Getting started with Spark
Spark has become the ubiquitous platform for data processing and has taken over the traditional MapReduce framework. In fact, some technologists would go so far as to declare MapReduce dead. Spark has been proven to outperform MapReduce by several orders of magnitude in numerous benchmarks and performance studies. Below, we briefly recount the history behind Spark's dominance in the big data space.
The big data movement began in earnest with Google’s ambition to index the world wide web and make it searchable for users at lightning speed. The result was:
Google File System (GFS): A fault-tolerant distributed file system running on clusters of cheap commodity hardware.
Bigtable: A scalable store of structured data on top of GFS.
MapReduce: A new parallel programming paradigm that allows for processing large amounts of data distributed across GFS and Bigtable.
Google’s work was proprietary but the papers coming out of the effort let to Hadoop, an open source implementation of Google’s ideas by Yahoo engineers. The Hadoop project was later donated to Apache. Although MapReduce works well for batch processing, it is cumbersome, complex, has a steep learning curve and takes too long. The weakness of MapReduce is that it writes intermediate results on disk, which slows down the overall computation. Consider the scenario where one MR job’s output is fed into a second job as an input. The first job dumps its output to disk upon completion and then the second job reads the input again from disk. The I/O against the disk slows down the overall workflow.
The shortcomings of MR didn’t go unnoticed. Spark was started as a project in 2009 at University of California Berkeley, with a research paper on the findings published the following year. Later, the same folks created the company Databricks, which focuses on Spark-based machine learning and analytics solutions. Spark has become the de-facto platform for processing data for a wide variety of use cases ranging from batch processing, to interactive ad-hoc query analysis. Scala is the default language for Spark. However, Spark also works with Python, Java, and R.

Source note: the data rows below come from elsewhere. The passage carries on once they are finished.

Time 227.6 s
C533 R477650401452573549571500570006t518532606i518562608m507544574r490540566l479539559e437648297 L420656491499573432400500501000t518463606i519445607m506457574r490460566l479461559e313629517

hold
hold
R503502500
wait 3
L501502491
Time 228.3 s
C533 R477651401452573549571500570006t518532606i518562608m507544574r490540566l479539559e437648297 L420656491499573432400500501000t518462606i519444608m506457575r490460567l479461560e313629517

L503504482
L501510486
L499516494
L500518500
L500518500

Differences with MapReduce
So what is it that Spark does better than MapReduce that has led the big data community to abandon MapReduce? To answer this question, we'll look at the use cases where MapReduce paradigm falls short:
Iterative Jobs: Certain machine-learning algorithms make multiple passes on a data set to compute results. Each pass can be expressed as a distinct MapReduce job. T the consequence is that each job reads its input data from disk and then dumps its output to disk for the next job to read. When disk I/O is involved job execution time increases greatly as compared to if the same data were accessed from main memory.
Interactive Analysis: Users can run ad-hoc SQL queries on large datasets using tools such as Hive or Pig. If the user issues multiple queries targeting the same dataset, it is possible that each query under the hood translates to a MapReduce job and reads the same dataset from disk and operates on it. Multiple MapReduce jobs reading the same dataset from disk is inefficient and increases query execution latency.
Rich APIs: Spark offers a variety of rich APIs that can succinctly express an operation that would otherwise consist of dozens of lines of code when expressed in MapReduce. The user and developer experience is simpler when working with Spark versus MapReduce.
The first two use cases are listed in the original Spark paper as the primary drivers that led to the design of an alternative data parallel processing framework other than MapReduce. Spark retains much of the features of MapReduce such as fault tolerance, locality-aware scheduling, and load balancing, while efficiently reusing data by caching it in memory across the cluster. This prevents costly round-trips to disk. Memory accesses are always faster than disk accesses, which explains much of Spark's superiority over MapReduce.
Use cases of Spark
Some prominent use cases of Spark include:
Parallel processing of large data sets across a cluster.
Analyzing large data sets and social networks.
Building, training, and evaluating machine learning models.
Creating data pipelines from various data sources.